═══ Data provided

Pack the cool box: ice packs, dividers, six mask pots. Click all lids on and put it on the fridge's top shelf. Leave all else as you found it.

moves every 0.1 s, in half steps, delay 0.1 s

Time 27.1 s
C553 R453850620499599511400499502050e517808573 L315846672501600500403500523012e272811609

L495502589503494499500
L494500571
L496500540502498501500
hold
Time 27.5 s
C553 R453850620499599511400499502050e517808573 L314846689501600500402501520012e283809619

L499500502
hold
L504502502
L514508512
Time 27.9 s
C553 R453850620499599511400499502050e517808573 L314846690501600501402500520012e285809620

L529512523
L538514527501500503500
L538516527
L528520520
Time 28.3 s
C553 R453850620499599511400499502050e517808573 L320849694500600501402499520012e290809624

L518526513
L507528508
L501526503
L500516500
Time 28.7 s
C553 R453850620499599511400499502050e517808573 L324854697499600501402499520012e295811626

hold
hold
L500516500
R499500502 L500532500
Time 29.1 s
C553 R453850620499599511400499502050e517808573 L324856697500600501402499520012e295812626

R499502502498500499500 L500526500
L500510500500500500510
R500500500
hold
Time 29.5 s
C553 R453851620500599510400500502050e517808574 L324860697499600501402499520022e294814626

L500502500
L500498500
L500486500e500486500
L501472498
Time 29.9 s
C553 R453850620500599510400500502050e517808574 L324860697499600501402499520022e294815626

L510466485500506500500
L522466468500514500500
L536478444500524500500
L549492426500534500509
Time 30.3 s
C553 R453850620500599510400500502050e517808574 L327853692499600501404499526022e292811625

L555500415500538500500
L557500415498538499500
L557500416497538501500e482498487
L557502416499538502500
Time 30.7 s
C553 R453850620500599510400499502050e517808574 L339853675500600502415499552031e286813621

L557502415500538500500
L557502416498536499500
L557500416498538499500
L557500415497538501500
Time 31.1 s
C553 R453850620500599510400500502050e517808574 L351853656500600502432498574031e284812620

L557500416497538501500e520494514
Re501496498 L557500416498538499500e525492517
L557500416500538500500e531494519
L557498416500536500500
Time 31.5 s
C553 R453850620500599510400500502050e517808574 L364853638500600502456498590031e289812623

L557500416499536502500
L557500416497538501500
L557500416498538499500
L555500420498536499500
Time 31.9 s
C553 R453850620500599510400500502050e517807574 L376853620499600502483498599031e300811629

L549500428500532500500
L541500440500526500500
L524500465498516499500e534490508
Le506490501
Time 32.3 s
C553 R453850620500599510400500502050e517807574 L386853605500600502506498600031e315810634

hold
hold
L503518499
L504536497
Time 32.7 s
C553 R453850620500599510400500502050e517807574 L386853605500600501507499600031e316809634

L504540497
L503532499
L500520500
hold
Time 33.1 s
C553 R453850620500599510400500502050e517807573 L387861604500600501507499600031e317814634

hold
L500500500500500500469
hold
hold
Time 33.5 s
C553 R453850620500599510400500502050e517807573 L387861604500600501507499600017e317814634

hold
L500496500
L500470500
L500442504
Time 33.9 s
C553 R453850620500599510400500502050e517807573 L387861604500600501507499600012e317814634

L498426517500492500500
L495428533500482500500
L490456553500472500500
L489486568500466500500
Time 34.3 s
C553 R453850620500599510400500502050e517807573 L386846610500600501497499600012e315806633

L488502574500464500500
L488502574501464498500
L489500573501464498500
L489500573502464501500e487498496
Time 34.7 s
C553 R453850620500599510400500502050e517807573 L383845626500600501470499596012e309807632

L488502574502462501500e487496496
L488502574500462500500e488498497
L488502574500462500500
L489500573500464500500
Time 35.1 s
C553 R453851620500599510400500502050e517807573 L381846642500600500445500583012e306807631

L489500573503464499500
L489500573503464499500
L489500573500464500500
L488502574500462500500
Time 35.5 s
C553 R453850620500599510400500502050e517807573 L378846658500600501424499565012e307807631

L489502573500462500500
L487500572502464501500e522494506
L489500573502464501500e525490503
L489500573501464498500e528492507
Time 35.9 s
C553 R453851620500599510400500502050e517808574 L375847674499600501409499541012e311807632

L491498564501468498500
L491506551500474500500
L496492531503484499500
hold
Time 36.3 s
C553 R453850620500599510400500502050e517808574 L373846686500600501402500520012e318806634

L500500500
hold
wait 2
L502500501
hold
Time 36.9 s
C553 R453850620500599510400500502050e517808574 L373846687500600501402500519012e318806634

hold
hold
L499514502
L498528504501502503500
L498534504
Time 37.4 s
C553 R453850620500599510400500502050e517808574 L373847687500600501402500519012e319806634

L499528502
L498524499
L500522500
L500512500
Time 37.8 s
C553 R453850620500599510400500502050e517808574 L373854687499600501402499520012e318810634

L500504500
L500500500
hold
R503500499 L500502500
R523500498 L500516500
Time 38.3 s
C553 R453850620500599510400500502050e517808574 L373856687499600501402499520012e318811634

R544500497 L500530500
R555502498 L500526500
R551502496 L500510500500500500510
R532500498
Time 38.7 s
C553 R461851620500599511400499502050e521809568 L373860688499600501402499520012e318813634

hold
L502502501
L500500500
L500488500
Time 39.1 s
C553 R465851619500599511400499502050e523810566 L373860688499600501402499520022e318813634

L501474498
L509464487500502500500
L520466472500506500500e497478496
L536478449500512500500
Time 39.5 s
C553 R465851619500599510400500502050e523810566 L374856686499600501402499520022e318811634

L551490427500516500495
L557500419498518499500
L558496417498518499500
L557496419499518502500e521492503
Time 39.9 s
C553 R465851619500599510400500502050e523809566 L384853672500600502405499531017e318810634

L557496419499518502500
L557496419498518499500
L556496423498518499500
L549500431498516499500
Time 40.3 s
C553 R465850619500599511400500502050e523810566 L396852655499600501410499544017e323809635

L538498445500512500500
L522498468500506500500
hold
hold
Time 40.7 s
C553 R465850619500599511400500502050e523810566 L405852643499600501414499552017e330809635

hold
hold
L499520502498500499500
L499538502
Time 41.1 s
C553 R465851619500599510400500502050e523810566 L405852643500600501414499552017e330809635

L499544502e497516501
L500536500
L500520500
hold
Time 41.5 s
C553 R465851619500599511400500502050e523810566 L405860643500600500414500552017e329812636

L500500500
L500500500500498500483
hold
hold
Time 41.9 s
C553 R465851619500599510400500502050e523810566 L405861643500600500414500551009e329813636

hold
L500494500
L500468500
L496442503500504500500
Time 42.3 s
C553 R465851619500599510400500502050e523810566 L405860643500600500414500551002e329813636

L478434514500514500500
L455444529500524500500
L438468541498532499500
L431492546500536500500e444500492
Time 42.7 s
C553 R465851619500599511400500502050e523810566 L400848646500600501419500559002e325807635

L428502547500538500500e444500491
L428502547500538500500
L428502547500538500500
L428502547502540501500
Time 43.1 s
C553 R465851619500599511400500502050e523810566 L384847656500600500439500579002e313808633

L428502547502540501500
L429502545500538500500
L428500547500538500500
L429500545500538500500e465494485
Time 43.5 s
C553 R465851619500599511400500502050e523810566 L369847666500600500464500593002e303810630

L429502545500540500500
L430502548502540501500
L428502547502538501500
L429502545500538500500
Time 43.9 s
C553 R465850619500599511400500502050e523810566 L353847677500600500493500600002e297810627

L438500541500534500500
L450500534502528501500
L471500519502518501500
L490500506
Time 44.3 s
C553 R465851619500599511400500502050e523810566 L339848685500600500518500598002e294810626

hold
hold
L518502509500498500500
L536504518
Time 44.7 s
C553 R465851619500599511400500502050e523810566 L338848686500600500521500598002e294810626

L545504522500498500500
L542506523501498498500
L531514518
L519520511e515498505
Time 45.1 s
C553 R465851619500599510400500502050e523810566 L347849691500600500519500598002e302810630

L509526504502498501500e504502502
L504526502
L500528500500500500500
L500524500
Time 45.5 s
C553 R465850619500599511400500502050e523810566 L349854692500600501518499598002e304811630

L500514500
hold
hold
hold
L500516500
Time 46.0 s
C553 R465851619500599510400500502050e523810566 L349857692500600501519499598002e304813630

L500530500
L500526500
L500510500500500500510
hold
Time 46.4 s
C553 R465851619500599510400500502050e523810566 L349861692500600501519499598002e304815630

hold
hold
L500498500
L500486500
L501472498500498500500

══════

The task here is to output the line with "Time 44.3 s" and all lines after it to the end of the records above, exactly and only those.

Time 44.3 s
C553 R465851619500599511400500502050e523810566 L339848685500600500518500598002e294810626

hold
hold
L518502509500498500500
L536504518
Time 44.7 s
C553 R465851619500599511400500502050e523810566 L338848686500600500521500598002e294810626

L545504522500498500500
L542506523501498498500
L531514518
L519520511e515498505
Time 45.1 s
C553 R465851619500599510400500502050e523810566 L347849691500600500519500598002e302810630

L509526504502498501500e504502502
L504526502
L500528500500500500500
L500524500
Time 45.5 s
C553 R465850619500599511400500502050e523810566 L349854692500600501518499598002e304811630

L500514500
hold
hold
hold
L500516500
Time 46.0 s
C553 R465851619500599510400500502050e523810566 L349857692500600501519499598002e304813630

L500530500
L500526500
L500510500500500500510
hold
Time 46.4 s
C553 R465851619500599510400500502050e523810566 L349861692500600501519499598002e304815630

hold
hold
L500498500
L500486500
L501472498500498500500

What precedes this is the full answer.